William Rockefeller

William Rockefeller
Born William Avery Rockefeller, Jr.
(1841-05-31)May 31, 1841
Richford, New York
Died June 24, 1922(1922-06-24) (aged 81)
Rockwood Hall, Mount Pleasant, New York
Resting place Sleepy Hollow Cemetery, New York
Occupation Financier, businessman
Known for Co-founder of Standard Oil
Spouse(s) Almira Geraldine Goodsell (m. 1864–1920; her death)
Children 6
Parent(s) William Rockefeller Sr.
Eliza Davison
Relatives See Rockefeller family

William Avery Rockefeller, Jr. (May 31, 1841 – June 24, 1922) was an American businessman and financier. He was a co-founder of Standard Oil along with his older brother John Davison Rockefeller (1839–1937).

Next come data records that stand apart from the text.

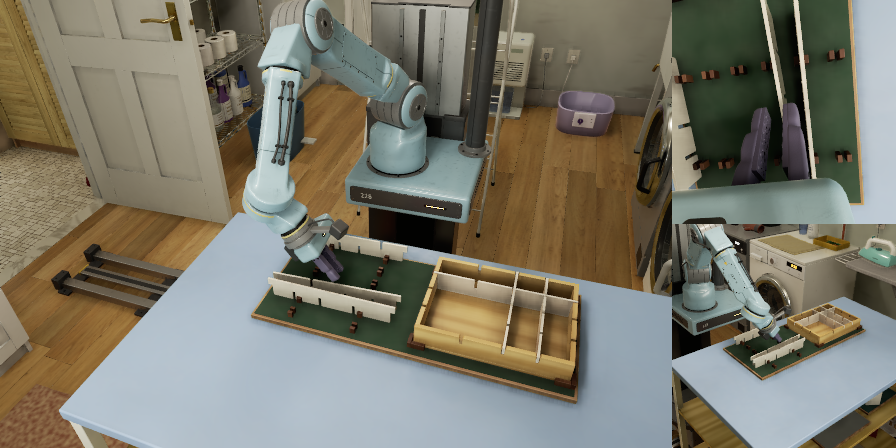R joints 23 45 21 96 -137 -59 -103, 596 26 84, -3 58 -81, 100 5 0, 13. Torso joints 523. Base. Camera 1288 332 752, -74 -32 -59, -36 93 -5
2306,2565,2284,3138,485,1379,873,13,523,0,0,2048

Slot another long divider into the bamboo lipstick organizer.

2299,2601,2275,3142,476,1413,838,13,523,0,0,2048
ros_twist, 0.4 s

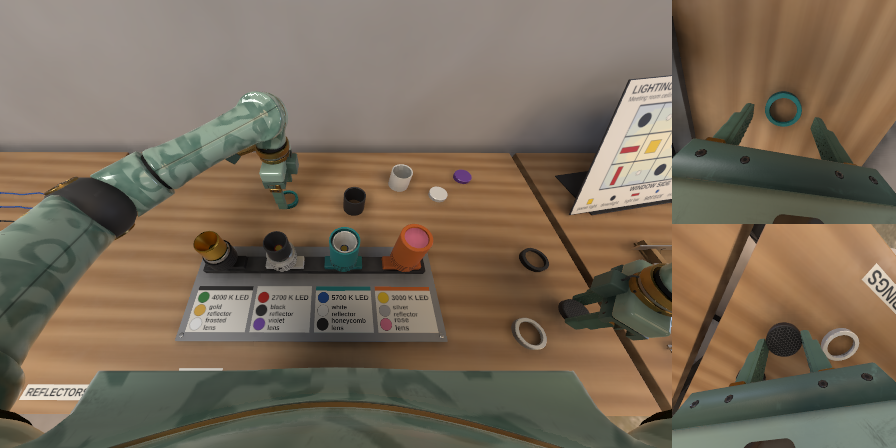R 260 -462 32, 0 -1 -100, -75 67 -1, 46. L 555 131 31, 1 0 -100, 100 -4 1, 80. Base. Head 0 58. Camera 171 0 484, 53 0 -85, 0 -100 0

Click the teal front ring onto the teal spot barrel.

He was also a prominent member of the Rockefeller family.

Early years

William Jr. was born in Richford, New York. He was the middle son of con artist William Avery Rockefeller Sr. (1810—1906) and Eliza Davison (1813—1889). In addition to elder brother John, William Jr.'s siblings were Lucy (1838—1878), Mary (1843—1925), and twins Franklin (Frank) (1845—1917) and Frances (1845—1847). He also had two elder half-sisters, Clorinda (c. 1838—?, died young) and Cornelia (c. 1840—?), through his father's affairs with mistress and housekeeper Nancy Brown.[1] In 1853 his family moved to Strongsville, Ohio. As a young pupil in public school, he was inspired and motivated by his teacher-mentor, Rufus Osgood Mason, whom Rockefeller later named "A Rockefeller Patron."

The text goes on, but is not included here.